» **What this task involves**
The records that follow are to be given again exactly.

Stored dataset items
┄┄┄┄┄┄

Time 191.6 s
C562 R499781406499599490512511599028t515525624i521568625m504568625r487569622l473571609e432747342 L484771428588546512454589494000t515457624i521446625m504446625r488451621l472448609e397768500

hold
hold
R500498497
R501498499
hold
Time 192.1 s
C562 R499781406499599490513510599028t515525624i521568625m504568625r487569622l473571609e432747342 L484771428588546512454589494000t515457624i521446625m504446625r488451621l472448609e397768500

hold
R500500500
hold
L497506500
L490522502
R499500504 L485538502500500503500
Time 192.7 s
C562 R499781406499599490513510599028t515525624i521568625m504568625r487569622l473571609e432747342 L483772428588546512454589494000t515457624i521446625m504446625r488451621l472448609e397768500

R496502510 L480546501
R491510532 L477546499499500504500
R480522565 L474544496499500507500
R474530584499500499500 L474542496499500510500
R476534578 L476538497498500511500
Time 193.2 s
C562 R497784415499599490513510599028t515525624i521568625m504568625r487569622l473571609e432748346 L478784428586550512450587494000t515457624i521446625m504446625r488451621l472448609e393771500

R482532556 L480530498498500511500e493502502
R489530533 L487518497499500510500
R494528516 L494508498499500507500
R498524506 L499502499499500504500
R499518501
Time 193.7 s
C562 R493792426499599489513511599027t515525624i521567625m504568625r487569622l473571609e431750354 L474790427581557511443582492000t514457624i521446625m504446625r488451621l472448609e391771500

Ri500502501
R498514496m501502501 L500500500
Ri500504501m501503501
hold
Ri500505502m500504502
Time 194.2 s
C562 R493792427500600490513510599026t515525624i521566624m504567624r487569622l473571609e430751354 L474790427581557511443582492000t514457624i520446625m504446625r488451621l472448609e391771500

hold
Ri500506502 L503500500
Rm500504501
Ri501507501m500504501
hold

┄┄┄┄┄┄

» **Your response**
Time 191.6 s
C562 R499781406499599490512511599028t515525624i521568625m504568625r487569622l473571609e432747342 L484771428588546512454589494000t515457624i521446625m504446625r488451621l472448609e397768500

hold
hold
R500498497
R501498499
hold
Time 192.1 s
C562 R499781406499599490513510599028t515525624i521568625m504568625r487569622l473571609e432747342 L484771428588546512454589494000t515457624i521446625m504446625r488451621l472448609e397768500

hold
R500500500
hold
L497506500
L490522502
R499500504 L485538502500500503500
Time 192.7 s
C562 R499781406499599490513510599028t515525624i521568625m504568625r487569622l473571609e432747342 L483772428588546512454589494000t515457624i521446625m504446625r488451621l472448609e397768500

R496502510 L480546501
R491510532 L477546499499500504500
R480522565 L474544496499500507500
R474530584499500499500 L474542496499500510500
R476534578 L476538497498500511500
Time 193.2 s
C562 R497784415499599490513510599028t515525624i521568625m504568625r487569622l473571609e432748346 L478784428586550512450587494000t515457624i521446625m504446625r488451621l472448609e393771500

R482532556 L480530498498500511500e493502502
R489530533 L487518497499500510500
R494528516 L494508498499500507500
R498524506 L499502499499500504500
R499518501
Time 193.7 s
C562 R493792426499599489513511599027t515525624i521567625m504568625r487569622l473571609e431750354 L474790427581557511443582492000t514457624i521446625m504446625r488451621l472448609e391771500

Ri500502501
R498514496m501502501 L500500500
Ri500504501m501503501
hold
Ri500505502m500504502
Time 194.2 s
C562 R493792427500600490513510599026t515525624i521566624m504567624r487569622l473571609e430751354 L474790427581557511443582492000t514457624i520446625m504446625r488451621l472448609e391771500

hold
Ri500506502 L503500500
Rm500504501
Ri501507501m500504501
hold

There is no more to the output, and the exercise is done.